UCSB Hist 133C, L 16:
The Presence of the Nazi Past, 1945-1960s
by Prof. Marcuse, Feb. 11, 2004

How did Germans "come to terms" with events in the Nazi period?

  1. Some considerations
  2. First, spontaneous reactions, 1945ff
  3. The 1950s: repression or displacement?
  4. The 1960s: Anamnesis
  5. Friday: overcoming the 3 Myths (lecture 17)

Considerations 1: terminology

Vergangenheits - bewältigung: "past - mastering" (3 translations + new word:)
  1. mastery of the past (completed at some point)
  2. coming to terms with the past (on-going process; implies success)
  3. dealing with the past (most neutral)
  4. Theodore Adorno, 1959, new term: Aufarbeitung der Vergangenheit: "working through the past" (processing)

Considerations 2: perspective

Remember back to L2: What was Nazism?
And: how did Germans respond to its end?

  1. glory -> anger or regret about loss
  2. arrogance -> guilt or refusal to admit
  3. repression -> relief at removal of Nazis
  4. genocide -> fear of punishment, denial, and defensiveness about past behavior

1 & 2 felt by former Nazis
3 by opponents of Nazis
4 by Allies

"These shameful deeds: Your fault!"

Reactions to the Allies, 1945ff

My thesis: "the 3 founding myths"

Nov. 9, 1945 Speech by Dachau Mayor

Ladies and Gentlemen!
How peaceful life once was here! Dachau, once the epitome of rural stolidity and earthiness, closely bound to its artists and their noble cultural efforts for more than a century! To mention only a few of the names that carried Dachau's reputation into the world: Christian Morgenstern, ... Karl Spitzweg, Wilhelm Leibl, Lovis Corinth, [Max] Slevogt, ...
That was once our Dachau!
But then non-local sadists came and settled on the outskirts of our city, and with horror and fear we had to watch as they defiled the name Dachau in the eyes of the entire civilized world.
For twelve long years the concentration camp weighed like a nightmare upon us.
At the beginning sparse reports about the inmates of the camp leaked out to us. But after construction was complete the hermetic isolation left us with only dark premonitions about the fates and human suffering behind the concrete walls topped with barbed wire.
Dante's saying should have been written over the gate: "Abandon all hope, ye who enter!" We know that since 1940 alone at least 28,000 people died a miserable death. The lists show that 220,000 passed through the camp.
And the name of our beloved Dachau is associated with all of these cruelties!
But the real Dachau was different!
Today, with pure hearts and clean hands this "other Dachau" commemorates all of the victims whose blood has soaked our native soil and whose ash covers the paths within the camp.
You dead, however, who have been taken up by our native soil, rest there in peace! Your memory shall not only be honored by a monument of stone, but we will carry it in our hearts as long as the heavens allow us to breathe the air of freedom, and allow the sun of peace to shine.
And in the future Dachau shall once again become a center of true culture and respect for human rights, for the good of our city and all of humanity.

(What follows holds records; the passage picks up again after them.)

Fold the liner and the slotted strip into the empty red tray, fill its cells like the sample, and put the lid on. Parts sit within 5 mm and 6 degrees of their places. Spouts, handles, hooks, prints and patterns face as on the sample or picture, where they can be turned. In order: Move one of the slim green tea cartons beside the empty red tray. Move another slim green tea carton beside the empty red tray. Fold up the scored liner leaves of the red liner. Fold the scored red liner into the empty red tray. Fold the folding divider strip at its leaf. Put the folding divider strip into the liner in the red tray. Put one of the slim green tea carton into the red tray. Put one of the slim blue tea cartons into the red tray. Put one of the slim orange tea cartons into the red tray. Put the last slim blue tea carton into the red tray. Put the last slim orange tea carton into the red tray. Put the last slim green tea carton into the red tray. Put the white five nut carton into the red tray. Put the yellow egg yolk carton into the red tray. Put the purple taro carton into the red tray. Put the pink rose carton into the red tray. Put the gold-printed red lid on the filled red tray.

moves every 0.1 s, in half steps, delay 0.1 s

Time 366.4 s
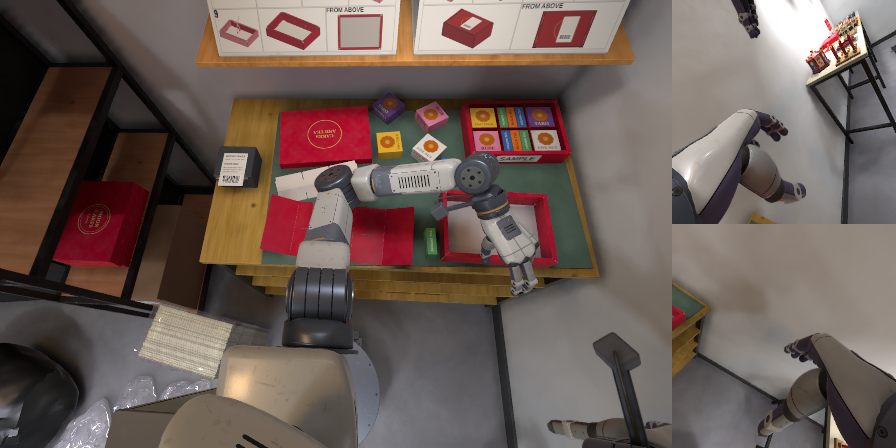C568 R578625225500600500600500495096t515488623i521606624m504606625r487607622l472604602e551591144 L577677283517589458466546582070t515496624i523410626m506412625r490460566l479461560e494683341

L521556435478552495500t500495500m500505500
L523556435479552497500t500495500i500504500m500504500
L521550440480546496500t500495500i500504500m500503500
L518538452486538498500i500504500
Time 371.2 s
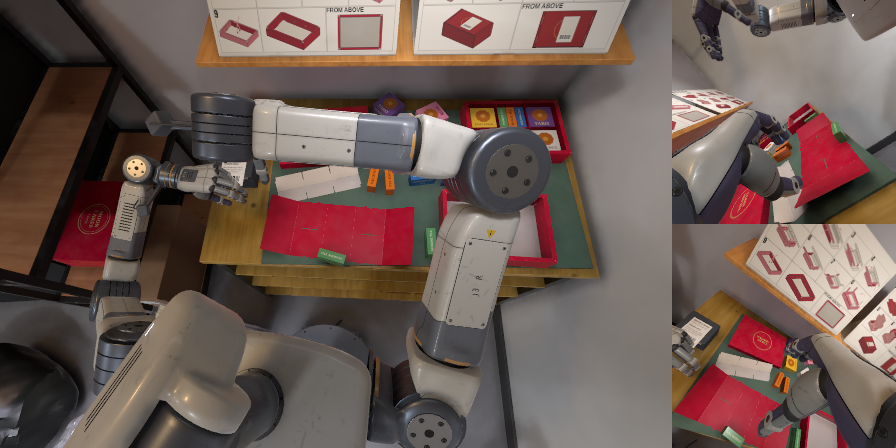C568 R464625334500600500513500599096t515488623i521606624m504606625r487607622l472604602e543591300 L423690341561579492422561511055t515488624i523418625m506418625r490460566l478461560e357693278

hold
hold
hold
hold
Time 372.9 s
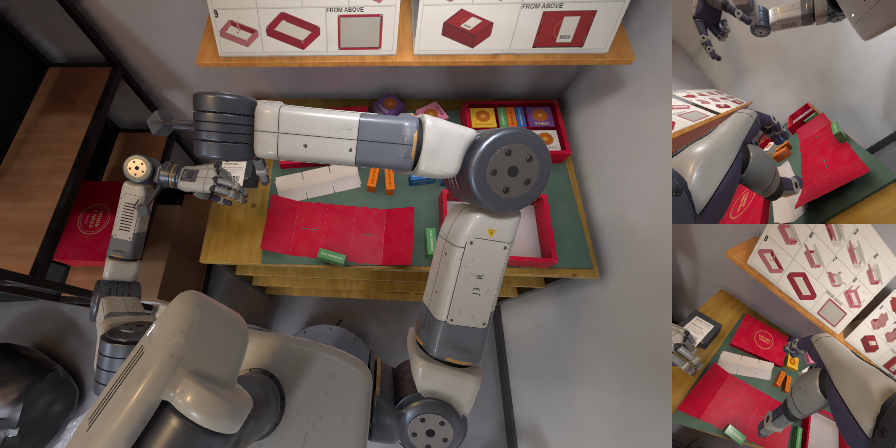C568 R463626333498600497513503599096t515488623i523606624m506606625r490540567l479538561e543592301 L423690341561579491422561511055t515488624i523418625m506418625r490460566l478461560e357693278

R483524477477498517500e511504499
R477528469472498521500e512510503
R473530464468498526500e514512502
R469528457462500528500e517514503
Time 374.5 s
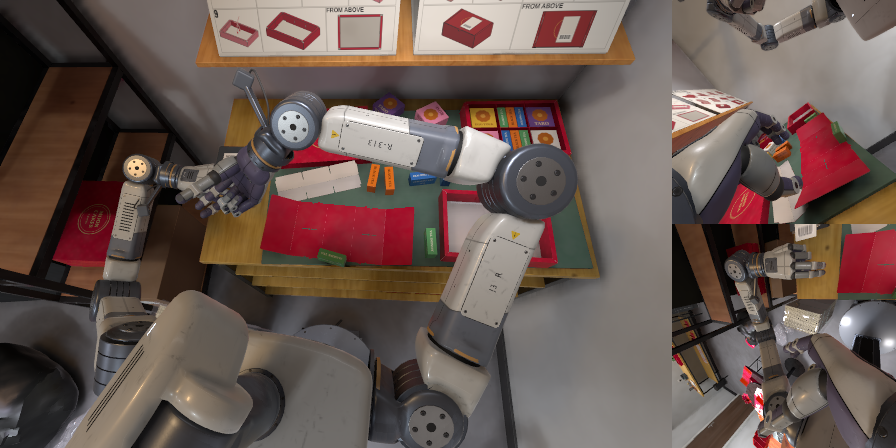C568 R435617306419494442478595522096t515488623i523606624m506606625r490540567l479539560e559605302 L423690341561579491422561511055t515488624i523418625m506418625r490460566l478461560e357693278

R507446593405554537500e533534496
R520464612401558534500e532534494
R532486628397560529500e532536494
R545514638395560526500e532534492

The 1950s: repression or displacement?
What's the difference, does it matter? (things that historians think about)

3 original myths evolve to fit new situation:

Germans as Victims (Opfer)

1983 satire of German national memorial

1983 satire of German national memorial
Two satirical cartoons about the planned German national war victims memorial in 1983.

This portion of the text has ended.